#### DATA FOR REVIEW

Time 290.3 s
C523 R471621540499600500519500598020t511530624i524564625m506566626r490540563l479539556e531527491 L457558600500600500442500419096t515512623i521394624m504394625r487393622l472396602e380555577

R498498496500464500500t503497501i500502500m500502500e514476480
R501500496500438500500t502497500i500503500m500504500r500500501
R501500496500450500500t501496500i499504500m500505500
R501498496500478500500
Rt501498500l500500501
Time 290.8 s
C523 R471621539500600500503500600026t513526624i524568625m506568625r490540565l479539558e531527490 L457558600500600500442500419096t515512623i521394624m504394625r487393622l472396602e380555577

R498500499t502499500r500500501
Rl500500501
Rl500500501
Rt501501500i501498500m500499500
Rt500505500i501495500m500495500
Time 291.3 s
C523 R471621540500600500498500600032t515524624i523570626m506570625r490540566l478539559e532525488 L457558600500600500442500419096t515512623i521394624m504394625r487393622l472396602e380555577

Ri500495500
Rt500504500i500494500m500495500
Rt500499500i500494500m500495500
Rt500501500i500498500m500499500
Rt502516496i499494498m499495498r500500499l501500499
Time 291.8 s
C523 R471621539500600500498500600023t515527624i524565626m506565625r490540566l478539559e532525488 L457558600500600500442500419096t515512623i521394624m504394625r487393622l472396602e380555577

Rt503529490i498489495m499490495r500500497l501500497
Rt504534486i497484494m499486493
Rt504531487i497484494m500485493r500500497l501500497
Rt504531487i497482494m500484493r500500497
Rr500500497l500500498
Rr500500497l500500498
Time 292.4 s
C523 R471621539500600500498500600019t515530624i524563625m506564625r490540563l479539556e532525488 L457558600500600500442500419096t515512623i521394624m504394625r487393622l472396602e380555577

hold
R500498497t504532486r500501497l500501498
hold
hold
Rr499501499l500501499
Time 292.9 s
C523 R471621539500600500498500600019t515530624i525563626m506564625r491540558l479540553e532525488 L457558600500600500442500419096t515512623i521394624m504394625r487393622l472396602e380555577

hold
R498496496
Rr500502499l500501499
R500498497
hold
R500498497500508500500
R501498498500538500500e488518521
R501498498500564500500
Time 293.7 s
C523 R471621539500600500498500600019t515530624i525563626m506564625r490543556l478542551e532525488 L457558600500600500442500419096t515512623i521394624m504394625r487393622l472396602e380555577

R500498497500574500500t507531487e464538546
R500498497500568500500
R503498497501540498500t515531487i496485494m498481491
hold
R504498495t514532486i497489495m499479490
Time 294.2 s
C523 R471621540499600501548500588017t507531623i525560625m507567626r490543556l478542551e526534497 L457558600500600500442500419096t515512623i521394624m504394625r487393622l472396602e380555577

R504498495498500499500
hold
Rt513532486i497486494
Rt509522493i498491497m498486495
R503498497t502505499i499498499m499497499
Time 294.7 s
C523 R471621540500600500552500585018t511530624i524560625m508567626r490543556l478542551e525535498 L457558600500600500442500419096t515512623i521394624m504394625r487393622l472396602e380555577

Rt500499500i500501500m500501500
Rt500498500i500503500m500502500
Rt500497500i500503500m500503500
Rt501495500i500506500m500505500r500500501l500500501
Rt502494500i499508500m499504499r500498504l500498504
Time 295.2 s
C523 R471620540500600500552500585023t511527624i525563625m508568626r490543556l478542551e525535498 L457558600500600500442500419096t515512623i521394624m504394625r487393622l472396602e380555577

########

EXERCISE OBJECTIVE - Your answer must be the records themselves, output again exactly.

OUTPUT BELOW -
Time 290.3 s
C523 R471621540499600500519500598020t511530624i524564625m506566626r490540563l479539556e531527491 L457558600500600500442500419096t515512623i521394624m504394625r487393622l472396602e380555577

R498498496500464500500t503497501i500502500m500502500e514476480
R501500496500438500500t502497500i500503500m500504500r500500501
R501500496500450500500t501496500i499504500m500505500
R501498496500478500500
Rt501498500l500500501
Time 290.8 s
C523 R471621539500600500503500600026t513526624i524568625m506568625r490540565l479539558e531527490 L457558600500600500442500419096t515512623i521394624m504394625r487393622l472396602e380555577

R498500499t502499500r500500501
Rl500500501
Rl500500501
Rt501501500i501498500m500499500
Rt500505500i501495500m500495500
Time 291.3 s
C523 R471621540500600500498500600032t515524624i523570626m506570625r490540566l478539559e532525488 L457558600500600500442500419096t515512623i521394624m504394625r487393622l472396602e380555577

Ri500495500
Rt500504500i500494500m500495500
Rt500499500i500494500m500495500
Rt500501500i500498500m500499500
Rt502516496i499494498m499495498r500500499l501500499
Time 291.8 s
C523 R471621539500600500498500600023t515527624i524565626m506565625r490540566l478539559e532525488 L457558600500600500442500419096t515512623i521394624m504394625r487393622l472396602e380555577

Rt503529490i498489495m499490495r500500497l501500497
Rt504534486i497484494m499486493
Rt504531487i497484494m500485493r500500497l501500497
Rt504531487i497482494m500484493r500500497
Rr500500497l500500498
Rr500500497l500500498
Time 292.4 s
C523 R471621539500600500498500600019t515530624i524563625m506564625r490540563l479539556e532525488 L457558600500600500442500419096t515512623i521394624m504394625r487393622l472396602e380555577

hold
R500498497t504532486r500501497l500501498
hold
hold
Rr499501499l500501499
Time 292.9 s
C523 R471621539500600500498500600019t515530624i525563626m506564625r491540558l479540553e532525488 L457558600500600500442500419096t515512623i521394624m504394625r487393622l472396602e380555577

hold
R498496496
Rr500502499l500501499
R500498497
hold
R500498497500508500500
R501498498500538500500e488518521
R501498498500564500500
Time 293.7 s
C523 R471621539500600500498500600019t515530624i525563626m506564625r490543556l478542551e532525488 L457558600500600500442500419096t515512623i521394624m504394625r487393622l472396602e380555577

R500498497500574500500t507531487e464538546
R500498497500568500500
R503498497501540498500t515531487i496485494m498481491
hold
R504498495t514532486i497489495m499479490
Time 294.2 s
C523 R471621540499600501548500588017t507531623i525560625m507567626r490543556l478542551e526534497 L457558600500600500442500419096t515512623i521394624m504394625r487393622l472396602e380555577

R504498495498500499500
hold
Rt513532486i497486494
Rt509522493i498491497m498486495
R503498497t502505499i499498499m499497499
Time 294.7 s
C523 R471621540500600500552500585018t511530624i524560625m508567626r490543556l478542551e525535498 L457558600500600500442500419096t515512623i521394624m504394625r487393622l472396602e380555577

Rt500499500i500501500m500501500
Rt500498500i500503500m500502500
Rt500497500i500503500m500503500
Rt501495500i500506500m500505500r500500501l500500501
Rt502494500i499508500m499504499r500498504l500498504
Time 295.2 s
C523 R471620540500600500552500585023t511527624i525563625m508568626r490543556l478542551e525535498 L457558600500600500442500419096t515512623i521394624m504394625r487393622l472396602e380555577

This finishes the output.